I'm also not comfortable because I work with a group of people who think they know more than me. Most of these folks were shitting yellow when Jobs and Wozniak thought up the mouse. Today I had a woman tell me I didn't know how to use one. I think not. I'm as computer literate, if not more so, than most of the desk jockeys out there.

I knew a world when there were no personal computers, when your biggest decision was changing the font ball on your IBM Selectric from Prestige Elite to Courier or Letter Gothic. If anyone remembers the old Mag Card IBMs, then there's something to bear a cross and be tested for. A mouse? Please.

So I wasn't pleased to learn that I didn't know how to use said contraption. Especially from someone who obviously just learned it's what they previously thought was the "foot pedal" to their computer.

So where do I sit? Well, not in my own chair or one that I can even claim I pay for. That's bugging me for some reason. Eighteen months of not having my own stuff, using that of others (whether offered or just assumed), and a lack of personal space has taken it's toll. As I mentioned, we left the hotel because of bad planning on both our parts. I'm just as guilty (if that is the right word) of letting this happen. We got a little too big for our britches a little too fast, didn't plan things out, weren't strategic enough. Lesson learned.
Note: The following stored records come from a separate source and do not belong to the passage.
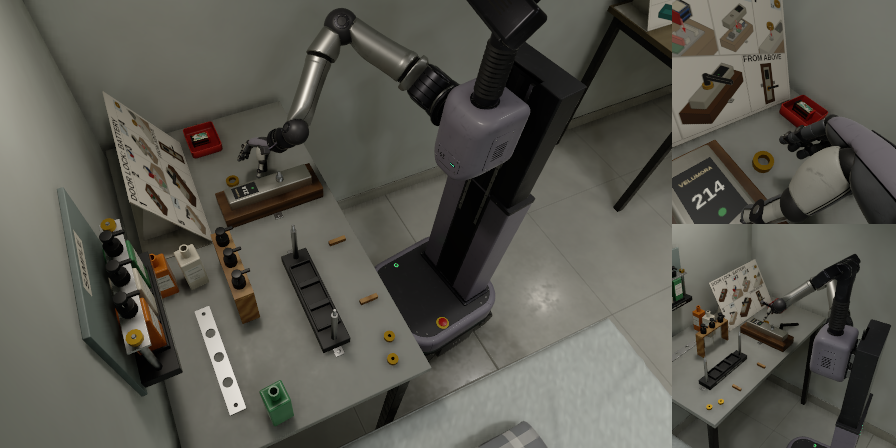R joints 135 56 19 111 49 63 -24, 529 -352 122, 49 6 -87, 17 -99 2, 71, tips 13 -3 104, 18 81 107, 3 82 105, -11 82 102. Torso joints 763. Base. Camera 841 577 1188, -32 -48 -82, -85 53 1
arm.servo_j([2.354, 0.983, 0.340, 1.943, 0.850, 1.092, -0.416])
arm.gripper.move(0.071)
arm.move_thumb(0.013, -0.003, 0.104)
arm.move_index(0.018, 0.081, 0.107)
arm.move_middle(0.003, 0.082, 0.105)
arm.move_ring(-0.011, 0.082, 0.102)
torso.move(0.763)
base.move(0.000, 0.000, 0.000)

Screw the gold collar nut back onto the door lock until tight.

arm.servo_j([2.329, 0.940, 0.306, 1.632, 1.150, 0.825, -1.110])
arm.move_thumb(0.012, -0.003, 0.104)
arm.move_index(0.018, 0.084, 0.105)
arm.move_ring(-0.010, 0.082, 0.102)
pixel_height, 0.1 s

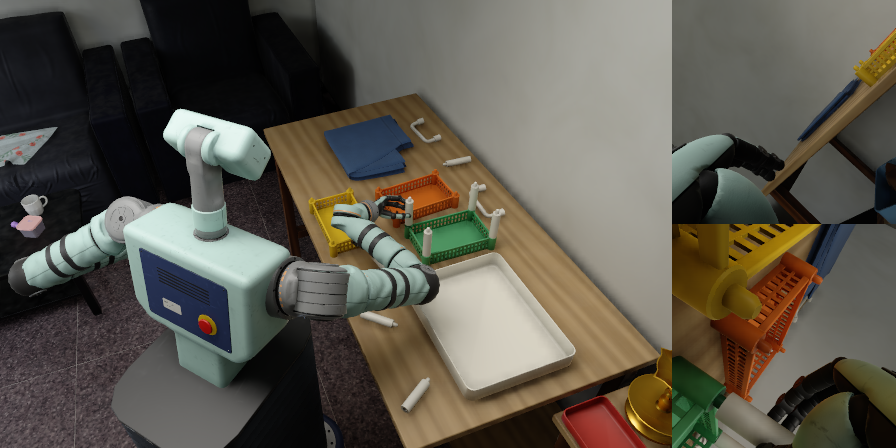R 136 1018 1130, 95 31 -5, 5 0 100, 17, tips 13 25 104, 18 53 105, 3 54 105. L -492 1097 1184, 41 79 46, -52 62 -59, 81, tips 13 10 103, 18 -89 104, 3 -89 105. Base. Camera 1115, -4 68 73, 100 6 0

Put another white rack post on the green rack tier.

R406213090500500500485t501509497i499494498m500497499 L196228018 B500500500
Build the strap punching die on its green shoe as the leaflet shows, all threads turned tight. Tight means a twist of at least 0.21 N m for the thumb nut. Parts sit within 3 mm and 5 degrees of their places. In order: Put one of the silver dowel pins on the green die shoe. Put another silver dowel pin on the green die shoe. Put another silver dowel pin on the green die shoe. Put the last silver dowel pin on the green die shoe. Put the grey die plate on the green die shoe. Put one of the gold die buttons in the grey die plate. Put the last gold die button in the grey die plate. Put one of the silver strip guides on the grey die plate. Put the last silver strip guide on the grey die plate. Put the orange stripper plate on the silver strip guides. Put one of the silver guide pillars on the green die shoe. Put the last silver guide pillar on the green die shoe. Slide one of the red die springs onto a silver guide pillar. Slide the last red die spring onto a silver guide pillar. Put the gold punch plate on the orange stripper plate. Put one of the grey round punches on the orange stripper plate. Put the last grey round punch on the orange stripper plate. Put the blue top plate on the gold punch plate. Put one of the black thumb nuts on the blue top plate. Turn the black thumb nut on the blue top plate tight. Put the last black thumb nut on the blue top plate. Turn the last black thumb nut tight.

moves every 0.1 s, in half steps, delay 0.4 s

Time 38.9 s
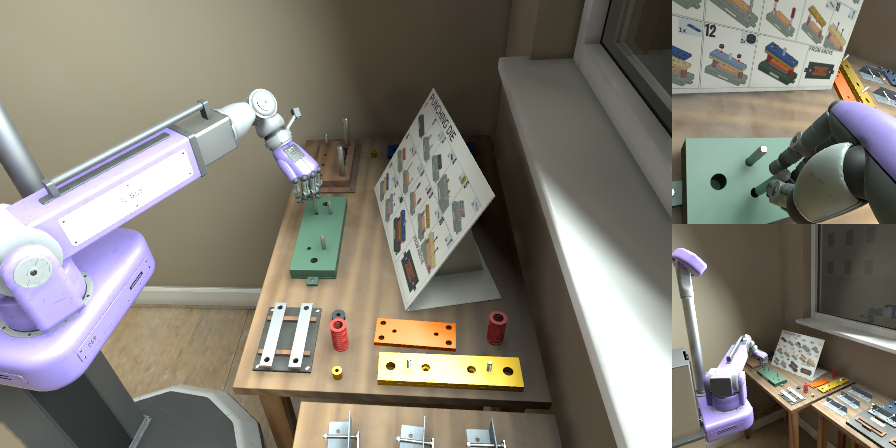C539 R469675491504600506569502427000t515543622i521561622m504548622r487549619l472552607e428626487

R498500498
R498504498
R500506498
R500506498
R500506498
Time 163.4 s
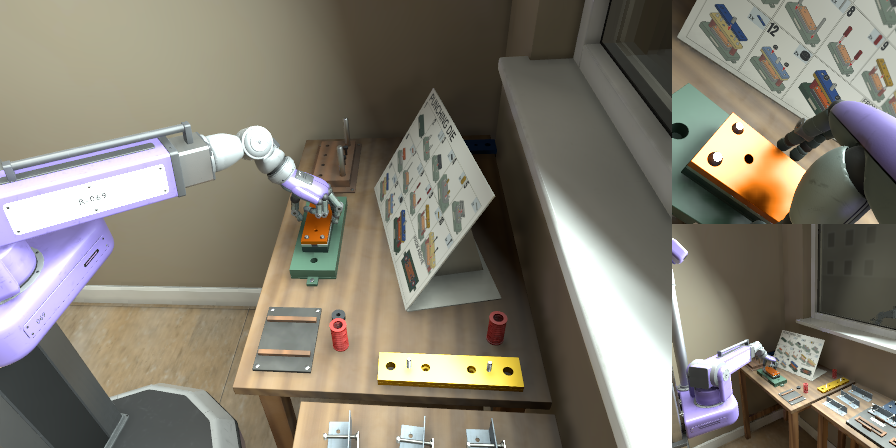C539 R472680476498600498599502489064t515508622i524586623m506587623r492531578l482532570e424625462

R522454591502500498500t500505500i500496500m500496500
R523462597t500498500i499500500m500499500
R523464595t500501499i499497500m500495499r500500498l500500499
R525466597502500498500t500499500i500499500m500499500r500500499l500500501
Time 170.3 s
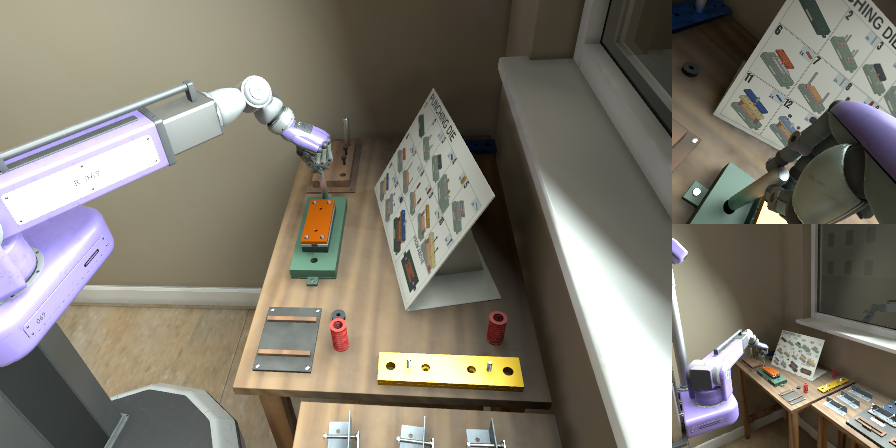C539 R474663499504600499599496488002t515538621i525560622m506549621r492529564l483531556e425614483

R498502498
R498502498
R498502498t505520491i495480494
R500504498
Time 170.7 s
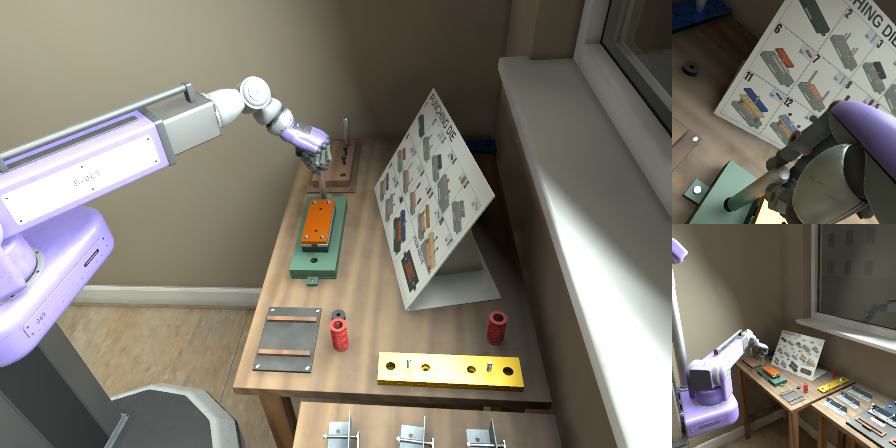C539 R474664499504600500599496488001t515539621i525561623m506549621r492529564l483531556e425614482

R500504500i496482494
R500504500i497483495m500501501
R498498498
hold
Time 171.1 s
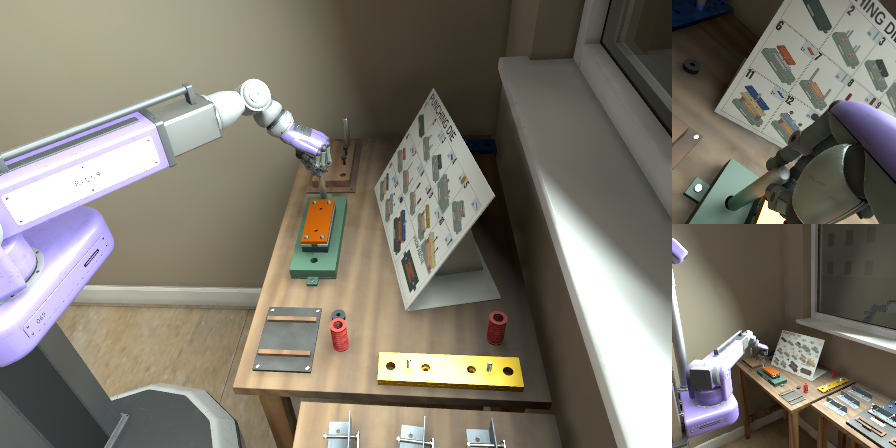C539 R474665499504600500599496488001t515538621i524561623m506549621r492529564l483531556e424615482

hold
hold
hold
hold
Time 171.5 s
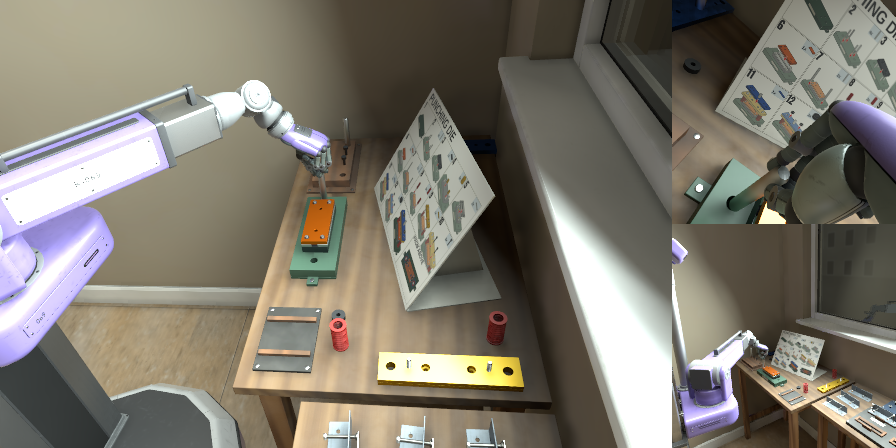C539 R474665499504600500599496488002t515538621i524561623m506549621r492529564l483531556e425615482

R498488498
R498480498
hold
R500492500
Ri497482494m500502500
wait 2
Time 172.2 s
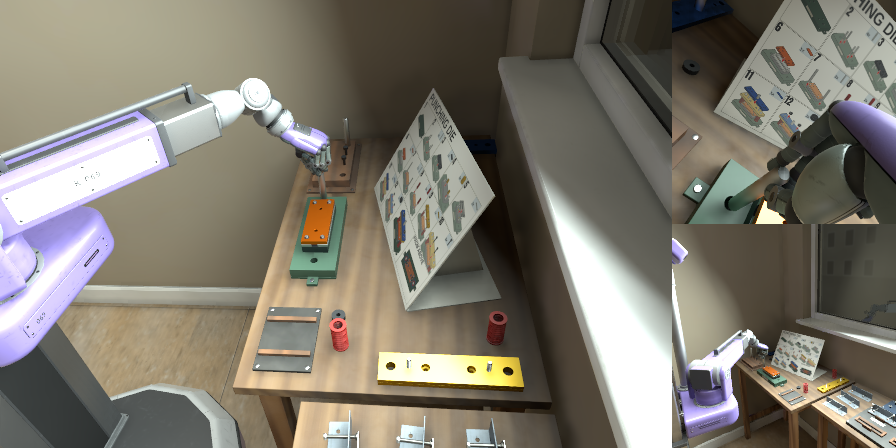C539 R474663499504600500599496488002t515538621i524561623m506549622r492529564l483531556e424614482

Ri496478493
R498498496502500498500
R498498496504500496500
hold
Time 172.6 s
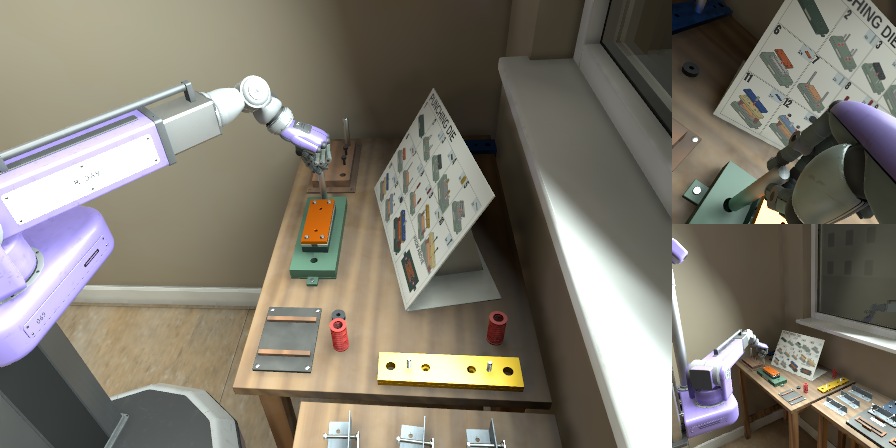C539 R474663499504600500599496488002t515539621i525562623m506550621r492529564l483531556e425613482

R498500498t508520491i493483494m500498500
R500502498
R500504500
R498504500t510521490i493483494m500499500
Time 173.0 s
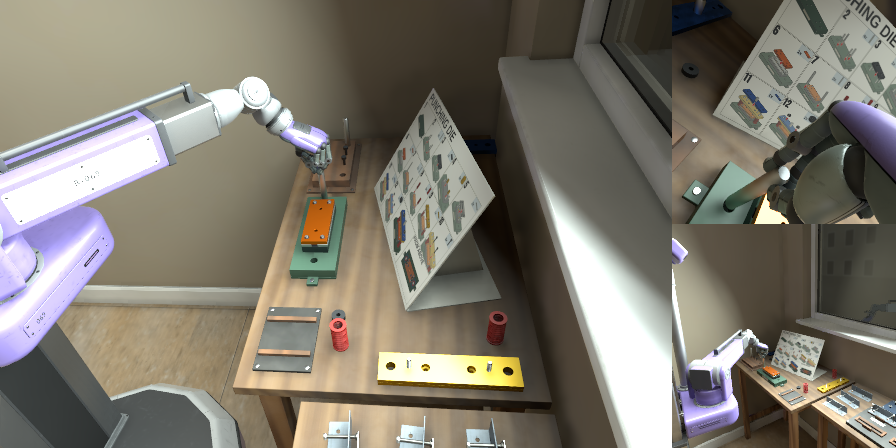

Where do I go from here? There's not many choices. Checking out early today made a WHOLE lot of sense to me. Just can't go on like this, etc. I thought I came to Reno to make a new start. Maybe I came to Reno as a place to end it all.

Don't know just yet.

View O' The Day

Reno has a lot of them. This is just the last one I caught. Standing on a busy interestion corner waiting to cross, I hear a loud scraping sound as a car approaches. As the car turns through the intersection, I see it has the hose and handle of fueling pump from a gas station still attached to it's fill spout.

I can only wonder what the gas station looks like.

Sunday, March 31



Same City, Different Setting

Well, we have made another step "upward" -- this time into a private residence. We left the hotel we had been living in for the safety and comfort of Rick's boyfriend, Jason's, house. It's a bit close quarters, but it's not bad and the price is certainly right, less than a 1/3 of what we were paying. Not a bad deal.

Of course, we probably aren't going to be able to stay together for very long -- three people living in a studio apartment can lead to the end of a friendship quite fast.

In any event, things are looking up. I hope they continue to.